Sous la plume de Spencer Van Dyk pour CTV News, la visite annoncée de Mark Carney en Chine apparaît comme un tournant diplomatique lourd de contradictions. Premier déplacement d’un chef de gouvernement canadien à Pékin depuis près de dix ans, ce voyage survient après des années de tensions, de représailles économiques et de discours fermes sur la menace que représente la Chine pour la sécurité nationale du Canada.
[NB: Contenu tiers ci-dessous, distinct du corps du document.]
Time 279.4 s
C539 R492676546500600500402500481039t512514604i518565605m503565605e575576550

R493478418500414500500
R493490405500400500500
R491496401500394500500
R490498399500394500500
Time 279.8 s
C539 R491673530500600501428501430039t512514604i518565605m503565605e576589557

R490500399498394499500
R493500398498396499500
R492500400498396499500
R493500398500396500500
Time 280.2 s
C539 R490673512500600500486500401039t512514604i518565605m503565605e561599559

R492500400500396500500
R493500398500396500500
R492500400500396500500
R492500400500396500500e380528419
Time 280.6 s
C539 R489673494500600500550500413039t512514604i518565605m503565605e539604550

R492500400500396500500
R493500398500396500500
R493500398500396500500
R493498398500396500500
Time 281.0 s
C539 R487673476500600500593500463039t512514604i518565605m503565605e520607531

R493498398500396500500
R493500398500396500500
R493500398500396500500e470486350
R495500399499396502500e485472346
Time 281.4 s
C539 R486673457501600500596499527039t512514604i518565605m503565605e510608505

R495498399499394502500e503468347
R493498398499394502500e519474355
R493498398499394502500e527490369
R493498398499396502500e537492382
Il soulève donc une question centrale : Ottawa est-il en train de clarifier sa stratégie… ou de la diluer?
Officiellement, le déplacement vise à « approfondir l’engagement » avec Pékin sur le commerce, l’énergie, l’agriculture et la sécurité internationale. Dans les faits, il ressemble davantage à une tentative de désescalade économique dictée par la pression des provinces et par la fragilité des exportations canadiennes. Le contexte est pourtant loin d’être neutre. Depuis 2018, les relations bilatérales sont marquées par l’arrestation de la dirigeante de Huawei Meng Wanzhou à Vancouver, suivie de la détention arbitraire des Canadiens Michael Kovrig et Michael Spavor, emprisonnés plus de mille jours en Chine.
Cet épisode a illustré de façon brutale la diplomatie coercitive de Pékin. Pourtant, quelques années plus tard, Ottawa semble prêt à tourner la page sans que les fondements de la relation aient réellement changé. La Chine demeure un État autoritaire, recourant aux sanctions commerciales ciblées pour punir les décisions politiques qui lui déplaisent. Les droits de douane imposés sur le canola canadien, en représailles aux tarifs sur les véhicules électriques chinois, en sont un exemple clair.
Mark Carney lui-même n’ignore pas ces réalités. Lors de la campagne électorale, il avait qualifié la Chine de principale menace sécuritaire pour le Canada. Depuis son arrivée au pouvoir, le ton s’est toutefois adouci. Des rencontres avec le premier ministre chinois Li Qiang et avec le président Xi Jinping ont jalonné l’automne, accompagnées d’un discours axé sur un « engagement pragmatique ». Cette inflexion soulève un malaise : à quel moment le pragmatisme devient-il une forme de renoncement stratégique?
Les pressions internes sont évidentes. Les premiers ministres de la Saskatchewan et du Manitoba, Scott Moe et Wab Kinew, réclament l’abandon des tarifs sur les véhicules électriques chinois afin d’obtenir la levée des sanctions frappant le canola. Autrement dit, Ottawa est incité à sacrifier une politique industrielle et commerciale alignée sur ses alliés occidentaux pour apaiser Pékin et soulager à court terme certains secteurs agricoles.
Cette logique comporte des risques importants. Michael Kovrig, devenu depuis un observateur averti des relations sino-canadiennes, met en garde contre l’idée de faire de la Chine un pilier de la diversification commerciale du Canada. Remplacer une dépendance excessive envers les États-Unis par une autre envers Pékin ne constitue pas une stratégie, mais un déplacement du problème. La Chine n’est pas seulement un partenaire économique : c’est un acteur géopolitique qui lie étroitement commerce, influence politique et objectifs stratégiques.
Les chiffres rappellent toutefois pourquoi la tentation est forte. En 2024, les échanges commerciaux entre le Canada et la Chine ont atteint près de 119 milliards de dollars, dont environ 30 milliards en exportations canadiennes. Pékin reste un marché colossal, difficile à ignorer. Mais cette interdépendance n’a jamais empêché la Chine d’utiliser l’arme commerciale pour faire pression sur des États jugés indociles.
Dans ce contexte, la visite de Mark Carney ressemble moins à une réconciliation qu’à un exercice d’équilibrisme périlleux. En cherchant à réchauffer les relations économiques sans redéfinir clairement les lignes rouges politiques et sécuritaires, Ottawa risque d’envoyer un message ambigu : celui d’un pays prêt à composer avec la coercition tant que le commerce reprend.
L’enjeu dépasse largement le canola ou les véhicules électriques. Il touche à la crédibilité de la politique étrangère canadienne. Peut-on qualifier un pays de menace stratégique tout en cherchant activement à approfondir les liens commerciaux avec lui, sans affaiblir sa propre position? À défaut d’une réponse claire, le voyage de Carney à Pékin pourrait être perçu non comme un geste de force diplomatique, mais comme le symptôme d’une dépendance difficile à assumer.